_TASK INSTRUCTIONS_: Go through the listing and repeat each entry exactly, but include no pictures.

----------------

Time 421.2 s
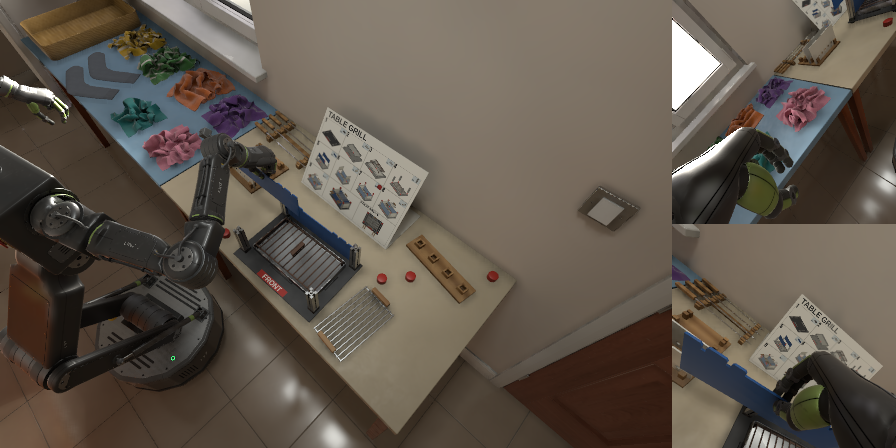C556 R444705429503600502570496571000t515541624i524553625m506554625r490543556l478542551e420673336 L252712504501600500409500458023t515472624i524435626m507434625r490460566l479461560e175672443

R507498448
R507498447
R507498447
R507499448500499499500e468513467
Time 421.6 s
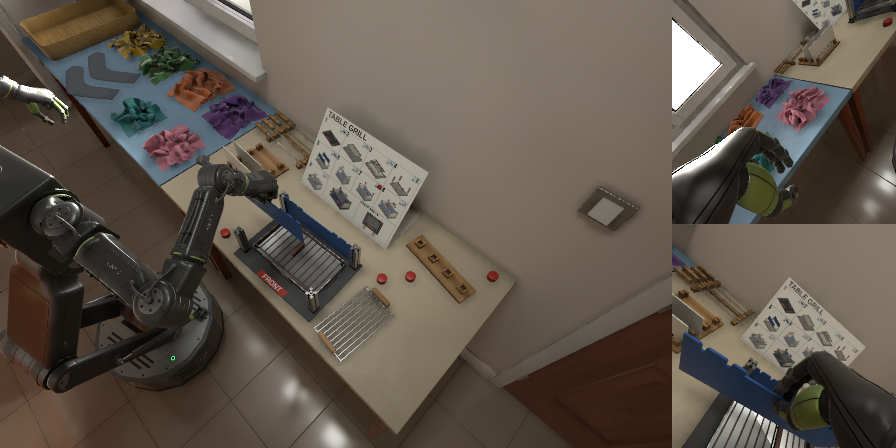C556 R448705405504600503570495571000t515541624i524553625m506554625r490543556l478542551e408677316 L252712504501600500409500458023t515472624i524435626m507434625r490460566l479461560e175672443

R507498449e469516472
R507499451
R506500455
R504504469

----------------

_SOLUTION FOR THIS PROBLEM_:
Time 421.2 s
C556 R444705429503600502570496571000t515541624i524553625m506554625r490543556l478542551e420673336 L252712504501600500409500458023t515472624i524435626m507434625r490460566l479461560e175672443

R507498448
R507498447
R507498447
R507499448500499499500e468513467
Time 421.6 s
C556 R448705405504600503570495571000t515541624i524553625m506554625r490543556l478542551e408677316 L252712504501600500409500458023t515472624i524435626m507434625r490460566l479461560e175672443

R507498449e469516472
R507499451
R506500455
R504504469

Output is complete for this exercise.